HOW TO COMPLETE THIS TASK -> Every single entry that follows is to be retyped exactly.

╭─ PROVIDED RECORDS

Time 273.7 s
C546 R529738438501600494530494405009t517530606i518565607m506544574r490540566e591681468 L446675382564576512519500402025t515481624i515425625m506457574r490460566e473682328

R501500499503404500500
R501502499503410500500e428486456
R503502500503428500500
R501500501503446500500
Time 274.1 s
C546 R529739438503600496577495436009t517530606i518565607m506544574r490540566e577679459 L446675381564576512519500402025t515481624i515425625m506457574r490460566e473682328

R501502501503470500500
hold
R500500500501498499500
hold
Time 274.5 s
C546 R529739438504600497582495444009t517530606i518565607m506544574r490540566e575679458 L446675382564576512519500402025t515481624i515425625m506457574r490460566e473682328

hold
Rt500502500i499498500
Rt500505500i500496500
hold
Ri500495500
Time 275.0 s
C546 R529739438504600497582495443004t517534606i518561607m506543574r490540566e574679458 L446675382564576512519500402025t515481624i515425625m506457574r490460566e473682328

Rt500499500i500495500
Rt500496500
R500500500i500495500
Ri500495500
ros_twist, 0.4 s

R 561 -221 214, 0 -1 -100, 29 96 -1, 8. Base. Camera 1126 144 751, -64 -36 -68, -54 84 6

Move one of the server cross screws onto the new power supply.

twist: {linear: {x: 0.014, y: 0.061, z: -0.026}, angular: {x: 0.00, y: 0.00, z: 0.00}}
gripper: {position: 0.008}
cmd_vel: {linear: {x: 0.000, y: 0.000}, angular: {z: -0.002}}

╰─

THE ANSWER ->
Time 273.7 s
C546 R529738438501600494530494405009t517530606i518565607m506544574r490540566e591681468 L446675382564576512519500402025t515481624i515425625m506457574r490460566e473682328

R501500499503404500500
R501502499503410500500e428486456
R503502500503428500500
R501500501503446500500
Time 274.1 s
C546 R529739438503600496577495436009t517530606i518565607m506544574r490540566e577679459 L446675381564576512519500402025t515481624i515425625m506457574r490460566e473682328

R501502501503470500500
hold
R500500500501498499500
hold
Time 274.5 s
C546 R529739438504600497582495444009t517530606i518565607m506544574r490540566e575679458 L446675382564576512519500402025t515481624i515425625m506457574r490460566e473682328

hold
Rt500502500i499498500
Rt500505500i500496500
hold
Ri500495500
Time 275.0 s
C546 R529739438504600497582495443004t517534606i518561607m506543574r490540566e574679458 L446675382564576512519500402025t515481624i515425625m506457574r490460566e473682328

Rt500499500i500495500
Rt500496500
R500500500i500495500
Ri500495500
ros_twist, 0.4 s

R 561 -221 214, 0 -1 -100, 29 96 -1, 8. Base. Camera 1126 144 751, -64 -36 -68, -54 84 6

Move one of the server cross screws onto the new power supply.

twist: {linear: {x: 0.014, y: 0.061, z: -0.026}, angular: {x: 0.00, y: 0.00, z: 0.00}}
gripper: {position: 0.008}
cmd_vel: {linear: {x: 0.000, y: 0.000}, angular: {z: -0.002}}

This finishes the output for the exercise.